MICROSOFT WANTS TO PROTECT US FROM OUR OWN STUPID PASSWORDS

Looks like Microsoft is incorporating “widely-used hacked passwords” into the set of password rules that Active Directory can enforce against users trying to establish a weak password. Hopefully this’ll be less frustrating than the “complex passwords” rules that AD and some of Microsoft’s more zealous customers like to enforce, making it nigh-impossible to know what the rules are let alone give a sentient human a chance of getting a password you might want to type 20-50 times/day. [Not that I have any PTSD from that…]

Unfortunately, they do a piss-poor job of explaining how “Smart Password Lockout” works. I’m going to take a guess how this works, and hopefully someday it’ll be spelled out. It appears they’ve got some extra smarts in the AD password authentication routine that runs at the server-side – it can effectively determine whether the bad password authentication attempt came from an already-known device or not. This means that AD is keeping a rolling cache of the “familiar environments” – likely one that ages out the older records (e.g. flushing anything older than 30 days). What’s unclear is whether they’re recording remote IP addresses, remote computer names/identities, remote IP address subnets, or some new “cookie”-like data that wasn’t traditionally sent with the authentication stream.

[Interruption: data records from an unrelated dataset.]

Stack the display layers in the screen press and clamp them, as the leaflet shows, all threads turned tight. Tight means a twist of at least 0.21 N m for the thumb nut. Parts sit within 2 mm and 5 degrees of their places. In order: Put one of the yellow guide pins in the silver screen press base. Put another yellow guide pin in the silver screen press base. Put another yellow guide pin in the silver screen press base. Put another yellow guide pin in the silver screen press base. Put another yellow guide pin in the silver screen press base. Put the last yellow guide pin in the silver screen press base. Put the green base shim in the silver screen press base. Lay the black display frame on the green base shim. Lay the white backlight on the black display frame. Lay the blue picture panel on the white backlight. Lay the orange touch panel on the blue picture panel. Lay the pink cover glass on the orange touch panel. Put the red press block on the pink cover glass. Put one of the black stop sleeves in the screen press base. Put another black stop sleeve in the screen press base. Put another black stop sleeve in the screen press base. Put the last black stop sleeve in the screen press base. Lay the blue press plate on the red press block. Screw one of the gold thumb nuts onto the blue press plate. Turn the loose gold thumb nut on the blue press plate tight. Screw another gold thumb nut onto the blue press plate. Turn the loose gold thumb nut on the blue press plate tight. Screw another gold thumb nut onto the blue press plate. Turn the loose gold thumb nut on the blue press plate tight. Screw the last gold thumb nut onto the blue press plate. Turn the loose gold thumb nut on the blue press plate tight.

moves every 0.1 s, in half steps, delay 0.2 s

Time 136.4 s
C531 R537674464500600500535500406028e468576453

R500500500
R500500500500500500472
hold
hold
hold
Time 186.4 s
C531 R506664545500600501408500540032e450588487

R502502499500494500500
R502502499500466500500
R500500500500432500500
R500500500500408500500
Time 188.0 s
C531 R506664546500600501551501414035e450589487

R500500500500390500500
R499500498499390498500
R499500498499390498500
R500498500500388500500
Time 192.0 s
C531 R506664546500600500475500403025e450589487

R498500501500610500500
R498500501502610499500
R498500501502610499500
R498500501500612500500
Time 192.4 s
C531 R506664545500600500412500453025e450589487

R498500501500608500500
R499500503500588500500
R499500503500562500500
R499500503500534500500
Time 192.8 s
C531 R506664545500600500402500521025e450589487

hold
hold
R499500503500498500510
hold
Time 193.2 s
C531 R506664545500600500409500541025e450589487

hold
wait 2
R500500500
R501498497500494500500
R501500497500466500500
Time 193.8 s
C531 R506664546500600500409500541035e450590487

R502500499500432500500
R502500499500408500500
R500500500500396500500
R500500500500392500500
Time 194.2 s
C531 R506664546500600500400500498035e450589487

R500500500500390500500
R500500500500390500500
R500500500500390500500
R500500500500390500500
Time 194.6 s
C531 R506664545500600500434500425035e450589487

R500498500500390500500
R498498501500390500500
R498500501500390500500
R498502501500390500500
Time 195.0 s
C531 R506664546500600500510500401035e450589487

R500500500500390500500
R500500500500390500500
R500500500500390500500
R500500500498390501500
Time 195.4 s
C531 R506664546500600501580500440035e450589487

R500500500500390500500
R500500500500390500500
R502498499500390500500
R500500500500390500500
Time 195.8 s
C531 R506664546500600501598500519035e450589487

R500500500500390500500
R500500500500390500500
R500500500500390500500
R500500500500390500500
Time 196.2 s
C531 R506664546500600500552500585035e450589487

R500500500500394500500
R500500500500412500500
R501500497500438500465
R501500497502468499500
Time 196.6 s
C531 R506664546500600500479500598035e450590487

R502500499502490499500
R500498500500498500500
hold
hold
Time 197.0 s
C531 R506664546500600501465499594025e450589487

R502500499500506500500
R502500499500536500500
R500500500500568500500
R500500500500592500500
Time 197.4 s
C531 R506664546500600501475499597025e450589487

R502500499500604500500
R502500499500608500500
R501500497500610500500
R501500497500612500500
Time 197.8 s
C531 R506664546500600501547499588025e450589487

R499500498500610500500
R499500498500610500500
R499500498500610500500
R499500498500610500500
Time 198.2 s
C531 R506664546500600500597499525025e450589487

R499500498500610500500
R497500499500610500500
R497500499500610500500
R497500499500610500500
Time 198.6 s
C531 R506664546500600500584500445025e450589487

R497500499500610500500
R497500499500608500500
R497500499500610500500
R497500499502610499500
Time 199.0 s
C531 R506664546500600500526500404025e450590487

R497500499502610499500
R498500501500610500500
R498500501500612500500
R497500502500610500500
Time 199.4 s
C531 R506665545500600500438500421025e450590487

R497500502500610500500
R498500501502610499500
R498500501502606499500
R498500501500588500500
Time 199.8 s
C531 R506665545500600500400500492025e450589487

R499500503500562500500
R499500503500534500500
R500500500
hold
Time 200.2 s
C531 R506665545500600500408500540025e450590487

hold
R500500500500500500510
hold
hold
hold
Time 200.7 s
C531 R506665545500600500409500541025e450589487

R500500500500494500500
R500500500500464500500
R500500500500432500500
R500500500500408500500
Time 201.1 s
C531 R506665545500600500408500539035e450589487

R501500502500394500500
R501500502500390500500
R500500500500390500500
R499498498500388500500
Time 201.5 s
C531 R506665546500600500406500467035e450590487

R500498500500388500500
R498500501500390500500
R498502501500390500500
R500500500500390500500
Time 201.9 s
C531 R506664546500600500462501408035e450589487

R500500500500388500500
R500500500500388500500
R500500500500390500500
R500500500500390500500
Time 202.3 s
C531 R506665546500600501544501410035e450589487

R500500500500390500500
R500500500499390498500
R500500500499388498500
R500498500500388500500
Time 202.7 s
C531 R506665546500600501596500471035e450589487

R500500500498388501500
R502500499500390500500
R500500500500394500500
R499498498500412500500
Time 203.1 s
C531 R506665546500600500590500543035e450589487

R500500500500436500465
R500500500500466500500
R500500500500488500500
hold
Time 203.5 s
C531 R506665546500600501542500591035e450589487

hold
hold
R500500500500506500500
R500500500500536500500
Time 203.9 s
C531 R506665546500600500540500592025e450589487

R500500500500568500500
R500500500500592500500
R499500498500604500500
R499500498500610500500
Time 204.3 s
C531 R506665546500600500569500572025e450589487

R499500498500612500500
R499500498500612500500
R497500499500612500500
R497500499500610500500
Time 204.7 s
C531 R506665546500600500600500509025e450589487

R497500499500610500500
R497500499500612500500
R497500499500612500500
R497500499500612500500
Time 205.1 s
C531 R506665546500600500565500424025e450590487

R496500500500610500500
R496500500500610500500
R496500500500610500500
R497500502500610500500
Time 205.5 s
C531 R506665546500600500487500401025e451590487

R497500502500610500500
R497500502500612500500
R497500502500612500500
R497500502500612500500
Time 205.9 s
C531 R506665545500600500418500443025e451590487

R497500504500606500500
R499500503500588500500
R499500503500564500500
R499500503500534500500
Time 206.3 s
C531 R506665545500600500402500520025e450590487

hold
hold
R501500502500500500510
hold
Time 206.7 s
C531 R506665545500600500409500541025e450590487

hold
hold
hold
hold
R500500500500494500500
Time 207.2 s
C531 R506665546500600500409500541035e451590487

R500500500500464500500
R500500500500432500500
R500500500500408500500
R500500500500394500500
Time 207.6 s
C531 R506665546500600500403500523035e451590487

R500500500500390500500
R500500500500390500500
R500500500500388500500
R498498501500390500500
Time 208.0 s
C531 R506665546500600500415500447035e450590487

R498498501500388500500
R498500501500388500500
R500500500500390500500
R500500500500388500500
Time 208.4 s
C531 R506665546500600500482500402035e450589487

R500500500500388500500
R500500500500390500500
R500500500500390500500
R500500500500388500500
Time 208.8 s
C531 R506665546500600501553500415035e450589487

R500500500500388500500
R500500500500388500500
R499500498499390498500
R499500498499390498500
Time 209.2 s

If this is based on Kerberos/SAML exchanges, then it’s quite possible to capture the remote identity of the computer from which the exchange occurred (at least for machines that are part of the Active Directory domain). However, if this is meant as a more general-purpose mitigation for accounts used in more Internet (not Active Directory domain) setting, then unless Active Directory has added cookie-tracking capabilities it didn’t have a decade ago, I’d imagine they’re operating strictly on the remote IP address enveloped around any authentication request (Kerberos, NTLM, Basic, Digest).

Still seems a worthwhile effort – if it allows AD to lockout attackers trying to brute-force my account from locations where no successful authentication has taken place – AND continues to allow me to proceed past the “account lockout” at the same time – this is a big win for end users, especially where AD is used in Internet-facing settings like Azure.